Materials and Patients
41-year-old male, with a history of DM2, systemic arterial hypertension and rheumatoid arthritis, onset in June 2023 with fever and gastrointestinal symptoms (vomiting, nausea and stools with reduced consistency), associated with jaundice of 1 week after his symptoms. Diagnosis of Acute Liver Injury due to HAV is confirmed on 06/22/23, with Ac. IgM VHA (8.7 +), Transaminases >2000U/L and INR 2.4; support therapy and symptom control began with partial resolution on 09/2023. He subsequently re-entered the emergency area 11/2023 with jaundice, abdominal pain, and excessive fatigue. Acute Hepatitis was again determined with transaminases >2000 U/L, a 3F CT scan was performed and was normal, and the approach for autism was complemented with the following panel: negative ANAS and positive ASMAs 1:100, IgG 2780. Liver biopsy confirmed AIH. morphological changes compatible with autoimmune hepatitis. Treatment was started with Prednisone 0.5mg/kg, with subsequent maintenance based on Azathioprine, achieving biochemical remission 04/2024
Results
It has been postulated that HAV infection, as occurs with other viral infections, may be a triggering factor for latent AIH in susceptible individuals, considering multiple pathways of inflammation and immunotolerance defects.
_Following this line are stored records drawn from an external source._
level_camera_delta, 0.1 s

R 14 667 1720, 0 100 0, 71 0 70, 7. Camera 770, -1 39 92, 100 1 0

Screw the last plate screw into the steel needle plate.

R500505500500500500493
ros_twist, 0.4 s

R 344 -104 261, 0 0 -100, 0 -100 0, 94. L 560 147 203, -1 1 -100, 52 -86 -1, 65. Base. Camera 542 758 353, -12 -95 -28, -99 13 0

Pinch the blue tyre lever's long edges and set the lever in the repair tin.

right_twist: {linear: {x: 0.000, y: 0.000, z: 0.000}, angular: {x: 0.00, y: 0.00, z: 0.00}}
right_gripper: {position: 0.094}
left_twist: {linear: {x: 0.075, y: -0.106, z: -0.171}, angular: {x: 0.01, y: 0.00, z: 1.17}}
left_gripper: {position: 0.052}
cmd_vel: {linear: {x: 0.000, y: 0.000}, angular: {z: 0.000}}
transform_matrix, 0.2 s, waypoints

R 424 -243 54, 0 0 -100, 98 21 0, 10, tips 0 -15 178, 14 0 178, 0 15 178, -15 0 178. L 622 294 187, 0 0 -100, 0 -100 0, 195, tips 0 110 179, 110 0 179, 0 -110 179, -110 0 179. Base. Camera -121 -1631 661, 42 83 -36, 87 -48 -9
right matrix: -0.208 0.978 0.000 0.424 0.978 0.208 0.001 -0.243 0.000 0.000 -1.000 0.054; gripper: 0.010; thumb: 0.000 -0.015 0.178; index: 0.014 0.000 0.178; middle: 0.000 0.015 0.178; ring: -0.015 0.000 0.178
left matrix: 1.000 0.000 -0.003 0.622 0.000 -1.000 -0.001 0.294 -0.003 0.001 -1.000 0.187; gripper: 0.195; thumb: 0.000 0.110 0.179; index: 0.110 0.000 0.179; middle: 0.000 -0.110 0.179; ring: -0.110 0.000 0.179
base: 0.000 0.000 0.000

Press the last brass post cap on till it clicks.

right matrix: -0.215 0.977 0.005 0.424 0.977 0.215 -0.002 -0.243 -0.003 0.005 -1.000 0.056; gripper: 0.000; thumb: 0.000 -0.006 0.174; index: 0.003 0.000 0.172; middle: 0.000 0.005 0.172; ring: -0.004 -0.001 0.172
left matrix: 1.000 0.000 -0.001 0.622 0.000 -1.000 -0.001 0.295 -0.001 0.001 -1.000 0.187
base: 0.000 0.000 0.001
Most of the reported cases are diagnosed 5 months after the acute event HAV; in the case of our patient, it was 6 months after the acute event, completing a score of 7 points by the simplified system. In case reports of OAB-associated AIH, treatment has been initially established with oral Prednisone 0.5 to 1 mg/kg day, with maintenance of Azathioprine or Mycophenolate Mofetil with comparable response rates. The goal of treatment is biochemical and histological remission with the goal of avoiding progression of liver damage and mortality.
Conclusions
Viral infections have been associated with the development of autoimmune hepatitis, HAV in up to 3% based on case reports due to the rarity of the presentation. The pathophysiology of presentation triggered by OAB is poorly defined. Biopsy and differential diagnoses are the mainstay in the approach to these patients.
期刊介绍:
Annals of Hepatology publishes original research on the biology and diseases of the liver in both humans and experimental models. Contributions may be submitted as regular articles. The journal also publishes concise reviews of both basic and clinical topics.